Çokeşlilik ve "hak"lı arayış
"Aile ve evlilik danışmanı" olarak tanıtılan Sibel Üresin'in açıklamaları kamuoyunda hararetli tartışmalara yol açtı. Şöyle diyor Üresin:
"Zaten çokeşlilik var. Erkeklerin yüzde 85'i aldatıyor. Bu muhafazakâr kesimde 'imam nikâhlı eş', diğer kesimde 'metres' adını alıyor."
"Bir erkek, kadında arkadaşlık, cinsellik, annelik ve ev kadınlığı arar. Bu özellikleri taşımıyorsanız, eşiniz tarafından aldatılmaya hazır olmalısınız. Erkek için bu haklı bir arayıştır."
"Dayak ve aldatma bana göre boşanma sebebi değil. Türkiye'deki kadınların yüzde 80'i dilinden dayak yiyor."

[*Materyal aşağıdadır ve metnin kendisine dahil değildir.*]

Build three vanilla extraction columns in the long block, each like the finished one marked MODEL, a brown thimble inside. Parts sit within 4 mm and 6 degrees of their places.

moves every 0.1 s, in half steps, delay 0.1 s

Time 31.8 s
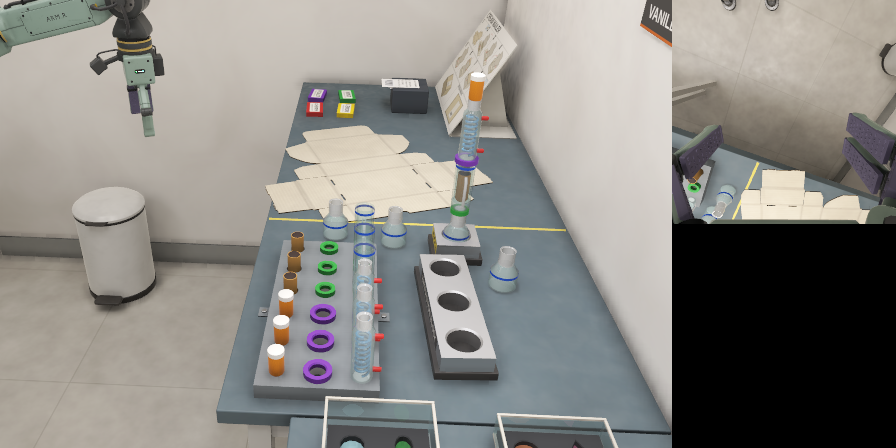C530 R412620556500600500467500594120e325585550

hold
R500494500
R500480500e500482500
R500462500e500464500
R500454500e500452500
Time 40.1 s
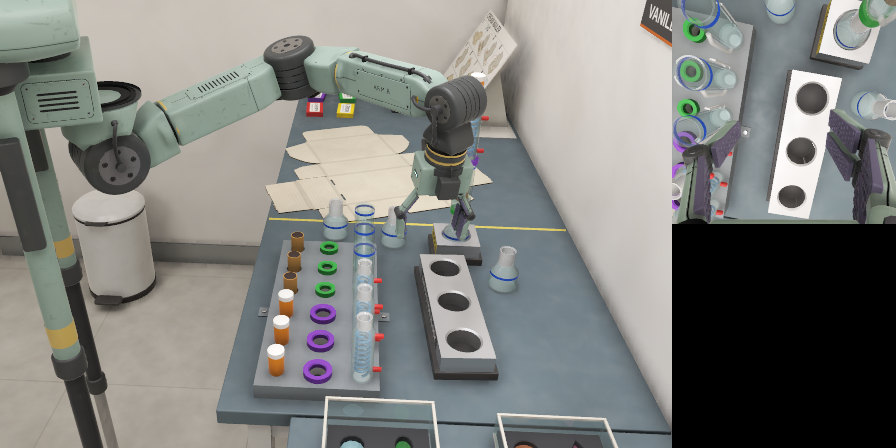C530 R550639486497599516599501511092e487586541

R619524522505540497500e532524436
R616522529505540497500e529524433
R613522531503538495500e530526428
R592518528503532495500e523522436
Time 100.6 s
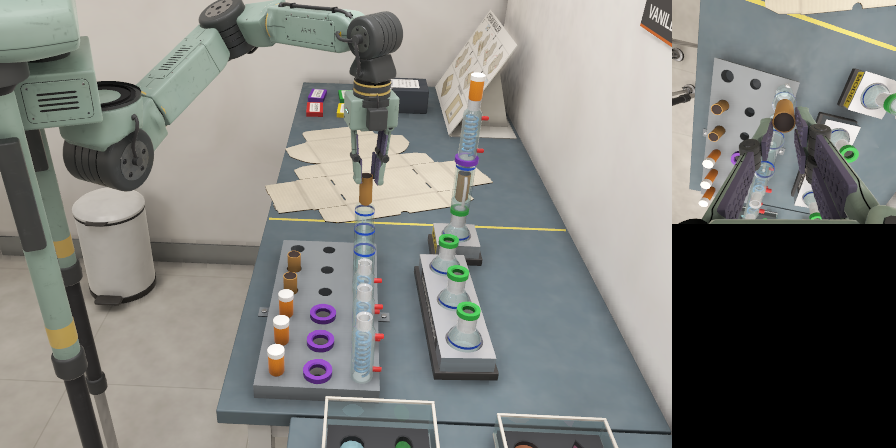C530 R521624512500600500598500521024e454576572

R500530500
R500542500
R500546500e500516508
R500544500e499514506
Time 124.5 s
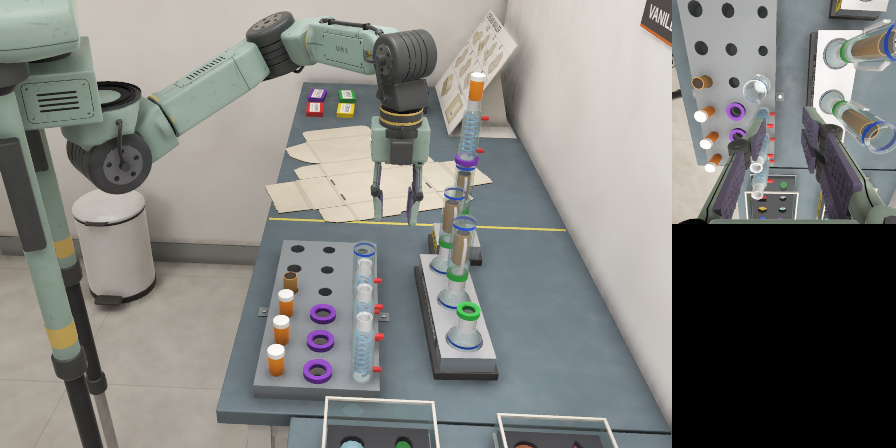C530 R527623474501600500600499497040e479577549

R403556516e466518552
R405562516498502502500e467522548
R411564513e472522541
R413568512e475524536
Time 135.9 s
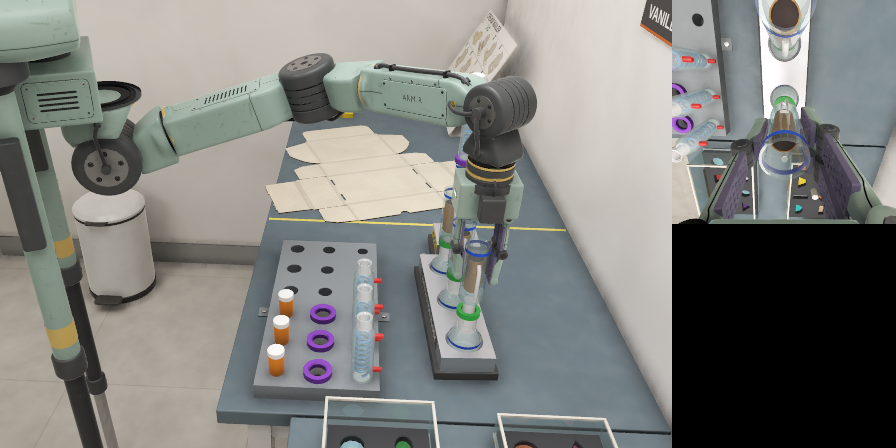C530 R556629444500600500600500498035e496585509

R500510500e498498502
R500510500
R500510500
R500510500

Sibel Üresin'i modernite ile nass arasına sıkışmış Müslüman kadının içinde bulunduğu çatışmadan tepkisel bir dille çıkmaya çabalayanların bir "semptom"u olduğunu düşünüyorum. Bu sıkışıklıktan çıkmak için iki tür tepkisellik tercih ediliyor. Bir tarafta mevcut çatışmaya cevap olarak modern öznelliğin içinden nassı moderniteye teslim eden "modernistler" var. Diğer tarafta modernitenin zorladığı kabuller karşısında nassı savunduğunu sanıp aslında tahfif ederek başka türden bir zulmü meşrulaştıran "anti-modernistler" var.

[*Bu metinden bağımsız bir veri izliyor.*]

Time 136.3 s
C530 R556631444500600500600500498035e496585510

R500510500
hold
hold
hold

"Modernistler", Üresin'in hakkaniyet ölçüsünü kaybetmiş dilinin de sağladığı kolaylıkla, çokeşlilik "çağdışı"dır diyorlar. Hatta konunun tartışıldığı bir televizyon programında Müslüman temsili olan bir kadının birebir aynı kelimeyi kullanarak Üresin'i "çağdışı" ilan ettiğine şahit oldum, gerisini izlemeye dayanamadım. O yüzden devamında "Çağdaş Yaşamı Destekleme Vakfı"nı göreve çağırdı mı bilemiyorum! Niyetleri iyi olsa da nassların "tarihselci" bir okumaya tabi tutulması gerektiğini söyleyerek onu moderniteye tahvil eden bu anlayış, çağdaş yaşamı destekleyicilerle aynı zihnî ufku paylaşıyor aslında. Aralarında seviye farkı var sadece. Birisi işi dinin nasslarının nerdeyse hepsini hükümsüz saymaya kadar götürürken diğeri moderniteyle dinin çatıştığı noktada nasstan vazgeçmeyi gerekli görüyor. Ancak iki görüş de nassın yer yer "çağdışı" olduğundan çok emin.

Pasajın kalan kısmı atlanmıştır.